En tout cas, les idées de manquent pas et j’ai déjà plein de choses dans les tuyaux, dont notamment un atelier MAth.en.JEANS. Et sur un plan plus personnel, je me suis réinscrit en master de maths, parce que ça commençait sérieusement à me manquer. L’année s’annonce chargée. 🙂

Des cartes pour le calcul littéral

Pour diverses raisons, principalement le manque de temps, je n’ai pas pu proposer aux élèves la séquences sur les statistiques dont j’avais parlé dans un précédent article (http://cpages.org/un-prof-en-vacances/). D’ailleurs, c’est un fait remarquable que je n’aie presque rien publié depuis les vacances précédentes.

La période a été pour le moins chargé, avec des examens blancs, des oraux passés par les élèves de troisième après leur stage, des mouvements de grève, plusieurs jours de formation (passionnante au demeurant, j’en parlerai peut-être ici)… et de très nombreux incidents dans l’établissement. En tout cas, aujourd’hui les vacances démarrent.

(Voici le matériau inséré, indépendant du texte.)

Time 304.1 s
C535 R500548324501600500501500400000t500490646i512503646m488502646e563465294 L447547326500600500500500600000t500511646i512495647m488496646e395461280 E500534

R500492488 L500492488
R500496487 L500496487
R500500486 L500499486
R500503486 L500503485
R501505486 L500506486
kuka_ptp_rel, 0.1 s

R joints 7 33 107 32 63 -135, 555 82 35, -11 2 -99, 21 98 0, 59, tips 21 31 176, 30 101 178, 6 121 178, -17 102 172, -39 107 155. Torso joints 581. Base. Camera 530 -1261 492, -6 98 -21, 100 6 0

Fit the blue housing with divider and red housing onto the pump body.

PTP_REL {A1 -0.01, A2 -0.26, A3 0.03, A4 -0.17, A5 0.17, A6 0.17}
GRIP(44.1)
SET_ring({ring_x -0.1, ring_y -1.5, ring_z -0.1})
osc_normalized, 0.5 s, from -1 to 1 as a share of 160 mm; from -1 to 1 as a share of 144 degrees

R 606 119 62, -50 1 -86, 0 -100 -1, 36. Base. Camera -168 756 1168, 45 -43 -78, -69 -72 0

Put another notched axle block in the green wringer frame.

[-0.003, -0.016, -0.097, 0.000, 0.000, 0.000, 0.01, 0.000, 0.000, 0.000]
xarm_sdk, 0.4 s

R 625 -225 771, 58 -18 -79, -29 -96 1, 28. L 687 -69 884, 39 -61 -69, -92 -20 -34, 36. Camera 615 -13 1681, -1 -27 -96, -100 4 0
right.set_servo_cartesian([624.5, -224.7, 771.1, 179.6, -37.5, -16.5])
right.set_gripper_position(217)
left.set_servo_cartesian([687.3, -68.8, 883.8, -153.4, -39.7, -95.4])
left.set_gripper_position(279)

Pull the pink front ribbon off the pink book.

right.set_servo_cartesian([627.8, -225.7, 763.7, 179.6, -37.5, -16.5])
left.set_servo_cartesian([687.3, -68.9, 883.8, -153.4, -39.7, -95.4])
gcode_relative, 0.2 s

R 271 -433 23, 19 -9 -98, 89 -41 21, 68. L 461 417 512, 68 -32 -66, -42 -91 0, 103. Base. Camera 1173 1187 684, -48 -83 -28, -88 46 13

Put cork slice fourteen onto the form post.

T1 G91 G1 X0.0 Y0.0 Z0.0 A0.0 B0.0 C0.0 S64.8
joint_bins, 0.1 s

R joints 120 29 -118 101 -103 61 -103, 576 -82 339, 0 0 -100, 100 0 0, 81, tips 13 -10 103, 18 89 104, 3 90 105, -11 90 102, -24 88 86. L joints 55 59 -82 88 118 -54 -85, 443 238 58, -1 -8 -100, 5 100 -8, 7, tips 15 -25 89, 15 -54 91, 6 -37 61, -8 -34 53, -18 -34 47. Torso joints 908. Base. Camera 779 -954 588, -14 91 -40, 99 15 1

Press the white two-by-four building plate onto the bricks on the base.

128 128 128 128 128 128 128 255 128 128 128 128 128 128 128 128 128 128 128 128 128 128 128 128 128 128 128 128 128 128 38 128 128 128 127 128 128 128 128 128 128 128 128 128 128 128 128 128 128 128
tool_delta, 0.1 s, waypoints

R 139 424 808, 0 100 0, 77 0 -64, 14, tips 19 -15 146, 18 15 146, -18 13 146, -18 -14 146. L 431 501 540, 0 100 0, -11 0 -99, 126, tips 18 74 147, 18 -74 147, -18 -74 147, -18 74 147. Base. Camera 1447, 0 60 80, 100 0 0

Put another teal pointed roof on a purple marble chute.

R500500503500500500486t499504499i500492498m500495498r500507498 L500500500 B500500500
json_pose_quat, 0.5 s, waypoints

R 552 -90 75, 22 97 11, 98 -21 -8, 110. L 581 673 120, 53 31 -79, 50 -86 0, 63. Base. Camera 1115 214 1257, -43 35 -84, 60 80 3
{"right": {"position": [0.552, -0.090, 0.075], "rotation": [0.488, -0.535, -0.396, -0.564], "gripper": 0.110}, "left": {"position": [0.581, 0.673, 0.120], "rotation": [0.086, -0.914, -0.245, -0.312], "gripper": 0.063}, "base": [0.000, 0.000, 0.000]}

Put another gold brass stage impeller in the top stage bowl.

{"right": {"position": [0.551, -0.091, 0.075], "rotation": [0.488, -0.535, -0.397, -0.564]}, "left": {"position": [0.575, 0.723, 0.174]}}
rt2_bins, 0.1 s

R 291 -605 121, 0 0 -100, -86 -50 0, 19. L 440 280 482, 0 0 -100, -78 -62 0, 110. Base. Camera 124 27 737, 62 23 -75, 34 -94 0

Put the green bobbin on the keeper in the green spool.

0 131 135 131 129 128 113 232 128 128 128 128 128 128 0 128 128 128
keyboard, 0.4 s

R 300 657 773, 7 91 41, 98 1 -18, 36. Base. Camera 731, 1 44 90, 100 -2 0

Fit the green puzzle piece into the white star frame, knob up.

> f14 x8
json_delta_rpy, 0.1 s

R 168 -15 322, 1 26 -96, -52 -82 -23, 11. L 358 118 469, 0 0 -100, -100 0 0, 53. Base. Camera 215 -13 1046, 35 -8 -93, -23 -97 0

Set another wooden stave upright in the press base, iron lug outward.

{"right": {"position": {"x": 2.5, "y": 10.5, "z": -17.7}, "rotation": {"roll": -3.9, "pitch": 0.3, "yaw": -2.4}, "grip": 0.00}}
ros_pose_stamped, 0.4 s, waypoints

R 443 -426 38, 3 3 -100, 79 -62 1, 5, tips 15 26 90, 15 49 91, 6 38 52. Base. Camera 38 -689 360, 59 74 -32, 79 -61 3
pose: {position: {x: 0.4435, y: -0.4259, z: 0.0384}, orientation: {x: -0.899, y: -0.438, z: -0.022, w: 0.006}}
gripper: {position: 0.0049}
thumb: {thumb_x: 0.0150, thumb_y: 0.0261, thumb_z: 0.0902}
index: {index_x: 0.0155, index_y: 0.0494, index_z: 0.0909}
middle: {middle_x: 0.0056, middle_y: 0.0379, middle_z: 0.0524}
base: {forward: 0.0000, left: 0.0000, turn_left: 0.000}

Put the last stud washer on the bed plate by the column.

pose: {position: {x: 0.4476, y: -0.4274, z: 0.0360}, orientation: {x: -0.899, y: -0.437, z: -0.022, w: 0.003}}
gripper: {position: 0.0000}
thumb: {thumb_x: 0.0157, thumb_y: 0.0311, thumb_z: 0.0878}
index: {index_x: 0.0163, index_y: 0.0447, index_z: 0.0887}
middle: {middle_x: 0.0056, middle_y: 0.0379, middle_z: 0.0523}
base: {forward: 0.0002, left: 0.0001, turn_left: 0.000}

Et au lieu de râler, je peux raconter une activité que j’ai proposée à mes élèves de troisième, pendant cette dernière semaine. Il s’agit de calcul littéral, thème pour le moins difficile à faire aborder par les élèves. C’est abstrait, et il y a énormément de prérequis et d’implicites à lever.

Développements et factorisations

Dès la quatrième, les élèves ont appris à utiliser la propriété de distributivité pour développer un produit et pour factoriser une somme et une différence. Ça, c’est la théorie. En pratique, c’est souvent resté très nébuleux pour beaucoup d’entre eux et des rappels ne sont jamais superflus.

Sauf qu’il n’est pas question de tout refaire comme si rien n’avait été vu. Au départ, j’avais envisagé de faire une séquence avec quelques rappels de distributivité simple (pour tous nombres k, a et b, k(a+b)=ka+kb et k(a-b)=ka-kb) et l’introduction de la distributivité double (pour tous nombres a, b, c et d, (a+b)(c+d)=ac+ad+bc+bd).

En fin de compte, ayant manqué certains cours, j’ai dû revoir mon organisation. J’ai proposé, de façon perlée tout au long de la période, des questions flash en rapport avec le calcul littéral pour réactiver les choses, puis j’ai traité en dernière semaine et en trois séances seulement, la distributivité simple.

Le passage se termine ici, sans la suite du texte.